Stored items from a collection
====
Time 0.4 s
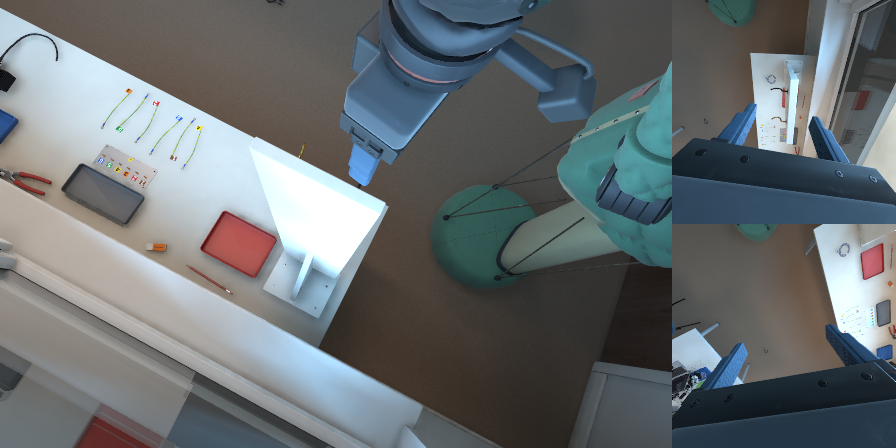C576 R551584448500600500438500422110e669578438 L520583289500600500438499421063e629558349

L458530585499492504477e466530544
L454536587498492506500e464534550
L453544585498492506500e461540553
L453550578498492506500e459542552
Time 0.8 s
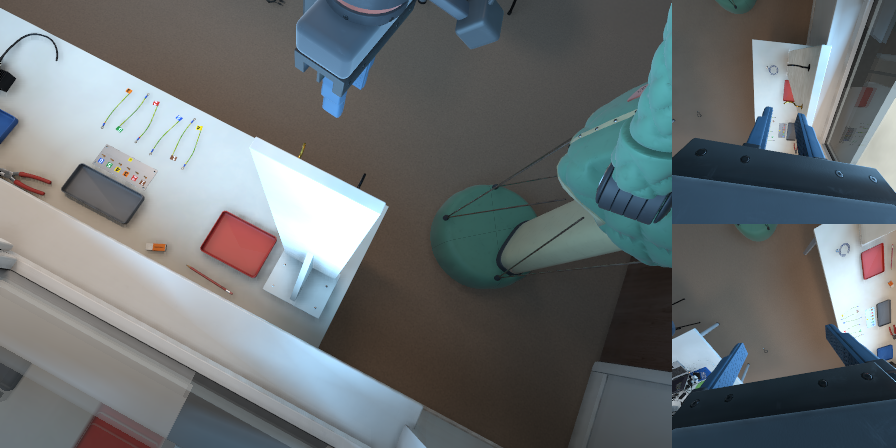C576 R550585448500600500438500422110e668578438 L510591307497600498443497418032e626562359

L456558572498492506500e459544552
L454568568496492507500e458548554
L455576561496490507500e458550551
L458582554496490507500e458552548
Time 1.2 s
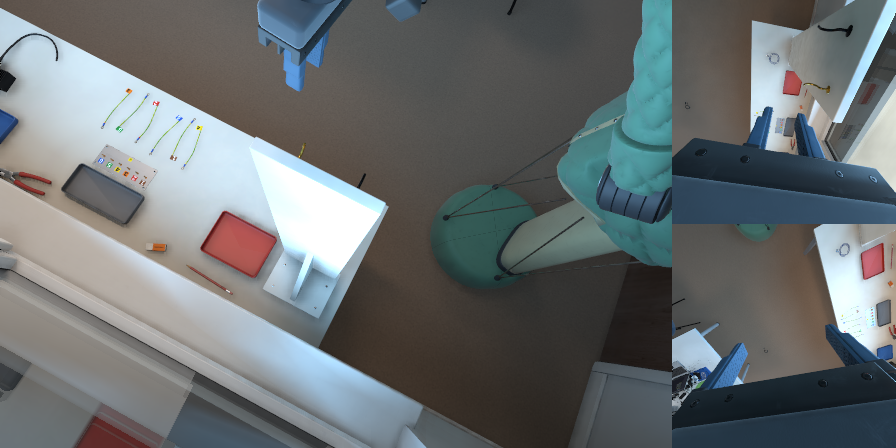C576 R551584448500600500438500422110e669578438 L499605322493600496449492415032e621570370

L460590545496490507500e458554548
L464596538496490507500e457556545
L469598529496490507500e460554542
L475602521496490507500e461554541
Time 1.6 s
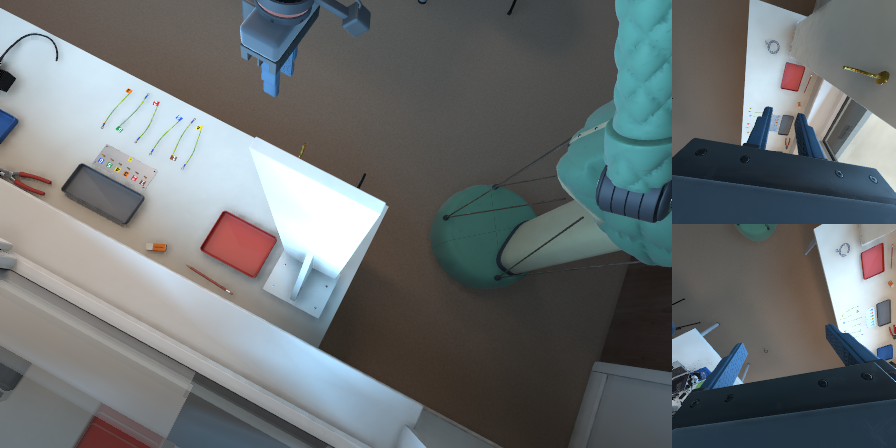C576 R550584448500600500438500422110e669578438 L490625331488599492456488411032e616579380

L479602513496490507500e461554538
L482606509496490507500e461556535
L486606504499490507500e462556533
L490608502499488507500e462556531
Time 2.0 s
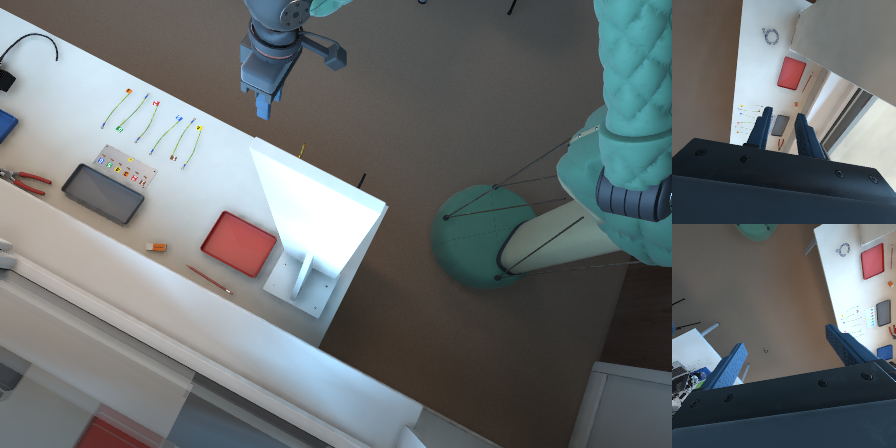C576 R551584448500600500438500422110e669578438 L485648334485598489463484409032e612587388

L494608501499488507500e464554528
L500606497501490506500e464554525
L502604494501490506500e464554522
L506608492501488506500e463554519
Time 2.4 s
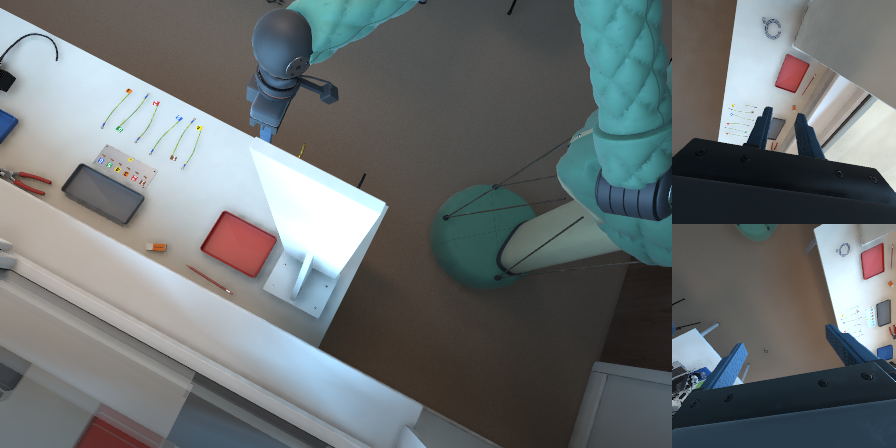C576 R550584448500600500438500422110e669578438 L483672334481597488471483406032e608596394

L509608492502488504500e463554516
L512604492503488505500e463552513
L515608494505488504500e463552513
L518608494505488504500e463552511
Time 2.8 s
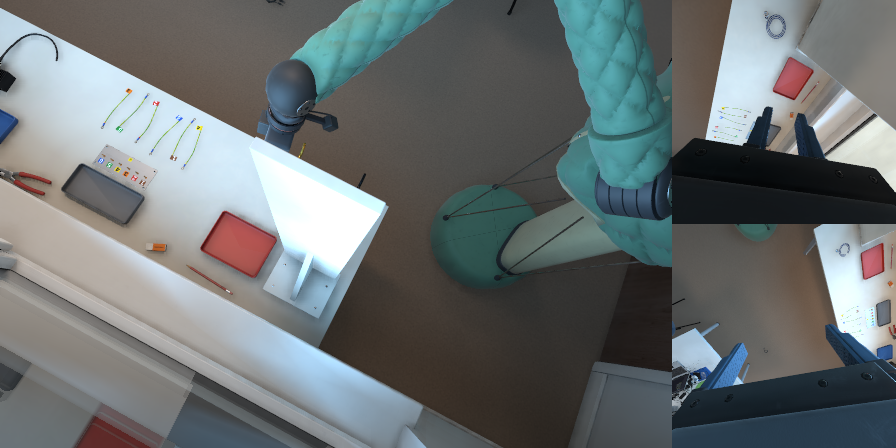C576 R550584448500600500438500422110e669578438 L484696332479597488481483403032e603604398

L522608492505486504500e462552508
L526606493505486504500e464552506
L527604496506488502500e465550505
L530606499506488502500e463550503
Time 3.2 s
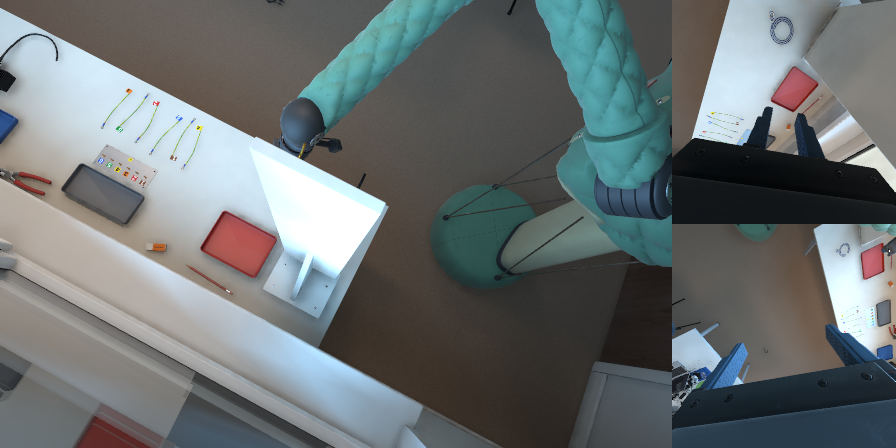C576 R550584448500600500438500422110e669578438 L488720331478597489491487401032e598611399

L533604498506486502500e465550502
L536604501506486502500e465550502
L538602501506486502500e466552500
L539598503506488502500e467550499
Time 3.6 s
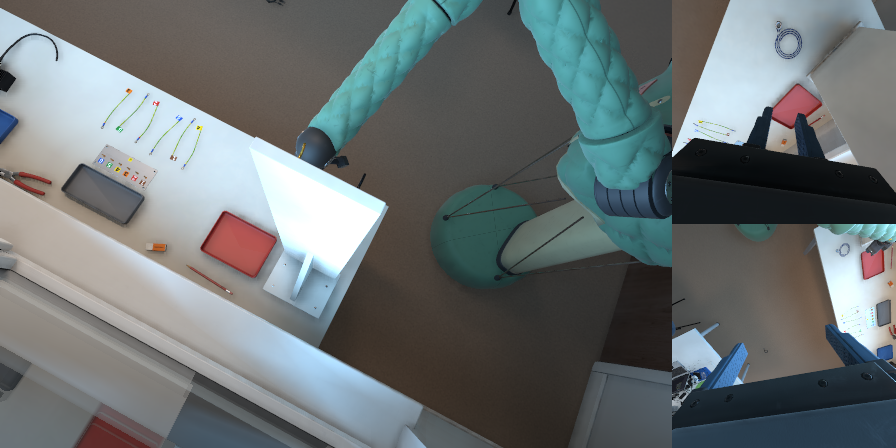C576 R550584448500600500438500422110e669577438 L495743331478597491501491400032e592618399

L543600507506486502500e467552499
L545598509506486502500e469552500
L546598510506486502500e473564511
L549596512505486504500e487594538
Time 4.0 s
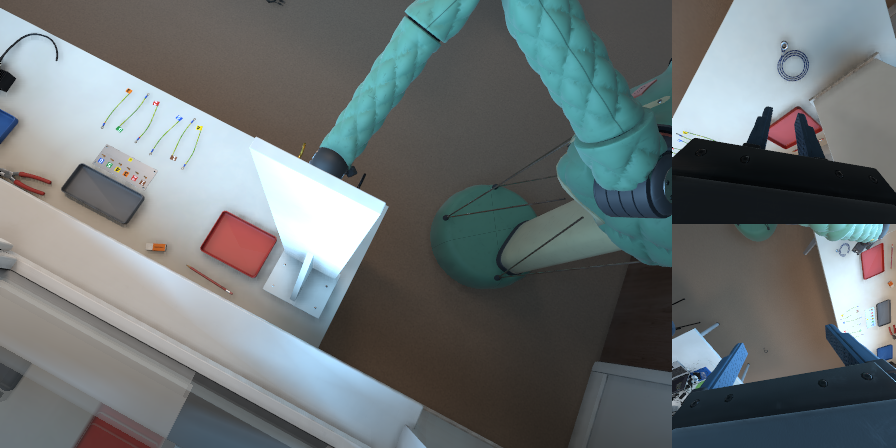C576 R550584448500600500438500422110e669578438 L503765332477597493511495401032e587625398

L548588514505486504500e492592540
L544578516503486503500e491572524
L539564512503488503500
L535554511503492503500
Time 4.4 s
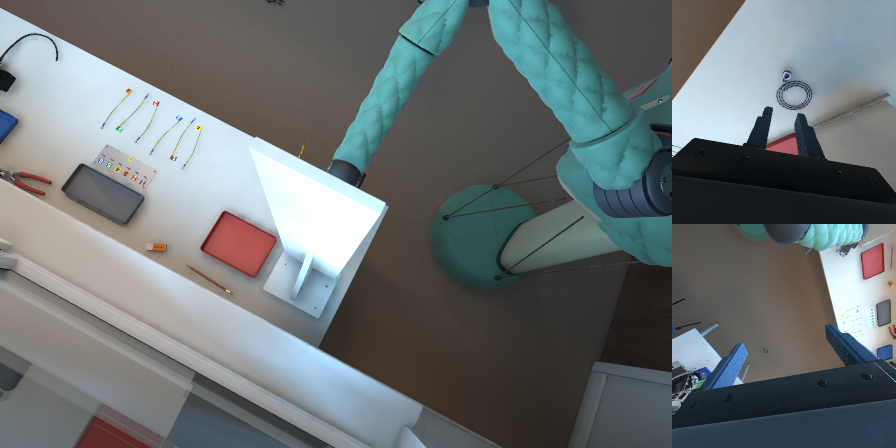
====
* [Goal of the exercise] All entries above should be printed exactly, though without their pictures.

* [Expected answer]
Time 0.4 s
C576 R551584448500600500438500422110e669578438 L520583289500600500438499421063e629558349

L458530585499492504477e466530544
L454536587498492506500e464534550
L453544585498492506500e461540553
L453550578498492506500e459542552
Time 0.8 s
C576 R550585448500600500438500422110e668578438 L510591307497600498443497418032e626562359

L456558572498492506500e459544552
L454568568496492507500e458548554
L455576561496490507500e458550551
L458582554496490507500e458552548
Time 1.2 s
C576 R551584448500600500438500422110e669578438 L499605322493600496449492415032e621570370

L460590545496490507500e458554548
L464596538496490507500e457556545
L469598529496490507500e460554542
L475602521496490507500e461554541
Time 1.6 s
C576 R550584448500600500438500422110e669578438 L490625331488599492456488411032e616579380

L479602513496490507500e461554538
L482606509496490507500e461556535
L486606504499490507500e462556533
L490608502499488507500e462556531
Time 2.0 s
C576 R551584448500600500438500422110e669578438 L485648334485598489463484409032e612587388

L494608501499488507500e464554528
L500606497501490506500e464554525
L502604494501490506500e464554522
L506608492501488506500e463554519
Time 2.4 s
C576 R550584448500600500438500422110e669578438 L483672334481597488471483406032e608596394

L509608492502488504500e463554516
L512604492503488505500e463552513
L515608494505488504500e463552513
L518608494505488504500e463552511
Time 2.8 s
C576 R550584448500600500438500422110e669578438 L484696332479597488481483403032e603604398

L522608492505486504500e462552508
L526606493505486504500e464552506
L527604496506488502500e465550505
L530606499506488502500e463550503
Time 3.2 s
C576 R550584448500600500438500422110e669578438 L488720331478597489491487401032e598611399

L533604498506486502500e465550502
L536604501506486502500e465550502
L538602501506486502500e466552500
L539598503506488502500e467550499
Time 3.6 s
C576 R550584448500600500438500422110e669577438 L495743331478597491501491400032e592618399

L543600507506486502500e467552499
L545598509506486502500e469552500
L546598510506486502500e473564511
L549596512505486504500e487594538
Time 4.0 s
C576 R550584448500600500438500422110e669578438 L503765332477597493511495401032e587625398

L548588514505486504500e492592540
L544578516503486503500e491572524
L539564512503488503500
L535554511503492503500
Time 4.4 s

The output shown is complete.